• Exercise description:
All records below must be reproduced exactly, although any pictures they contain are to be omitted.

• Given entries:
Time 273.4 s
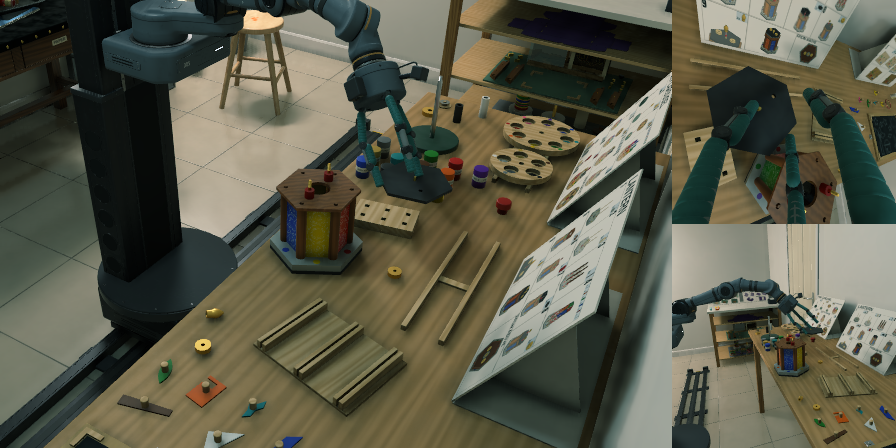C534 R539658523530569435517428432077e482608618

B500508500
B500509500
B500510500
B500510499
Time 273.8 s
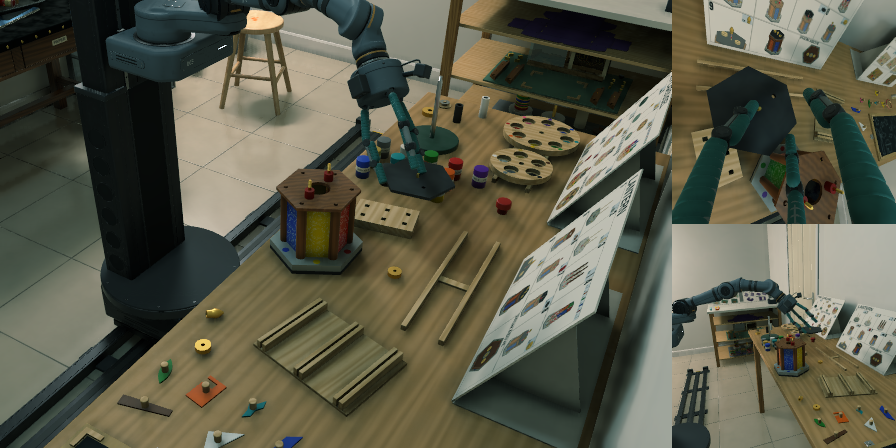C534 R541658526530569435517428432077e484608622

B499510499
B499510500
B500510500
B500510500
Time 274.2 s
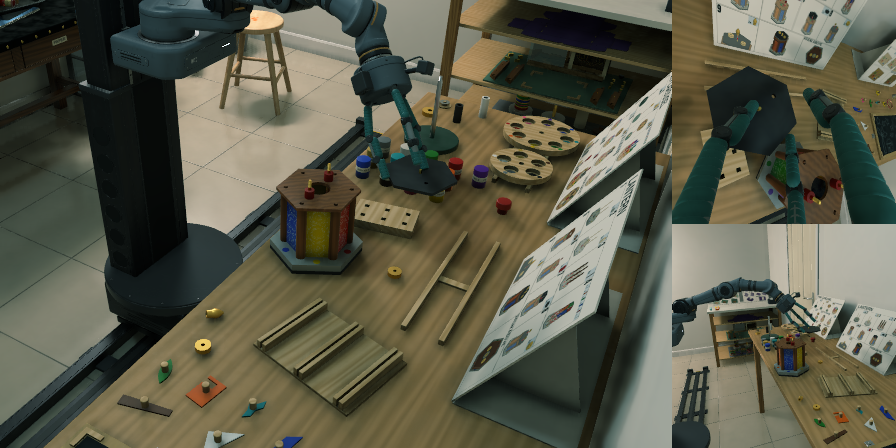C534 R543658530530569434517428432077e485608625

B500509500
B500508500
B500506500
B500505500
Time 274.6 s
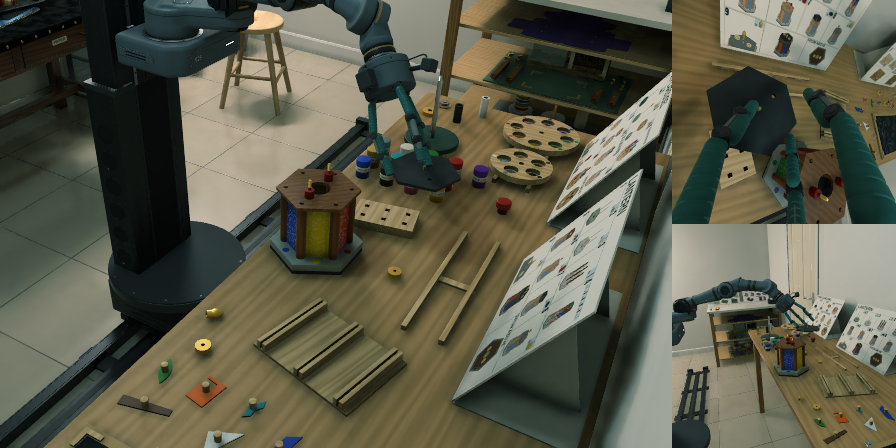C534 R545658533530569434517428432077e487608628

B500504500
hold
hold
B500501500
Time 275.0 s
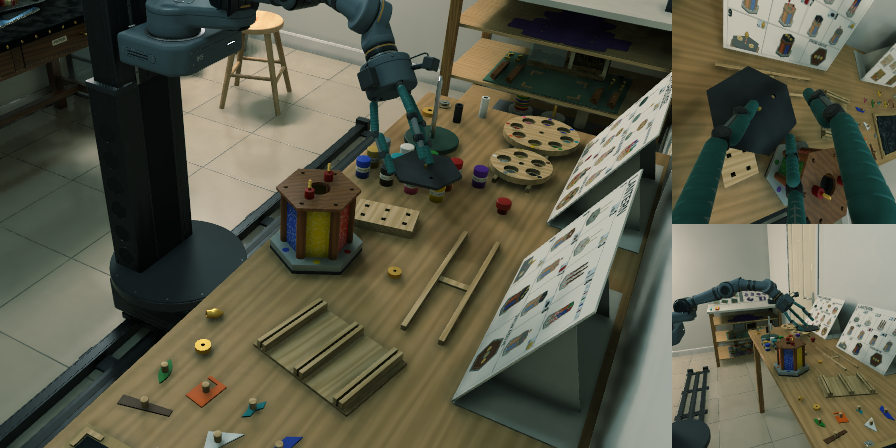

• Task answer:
Time 273.4 s
C534 R539658523530569435517428432077e482608618

B500508500
B500509500
B500510500
B500510499
Time 273.8 s
C534 R541658526530569435517428432077e484608622

B499510499
B499510500
B500510500
B500510500
Time 274.2 s
C534 R543658530530569434517428432077e485608625

B500509500
B500508500
B500506500
B500505500
Time 274.6 s
C534 R545658533530569434517428432077e487608628

B500504500
hold
hold
B500501500
Time 275.0 s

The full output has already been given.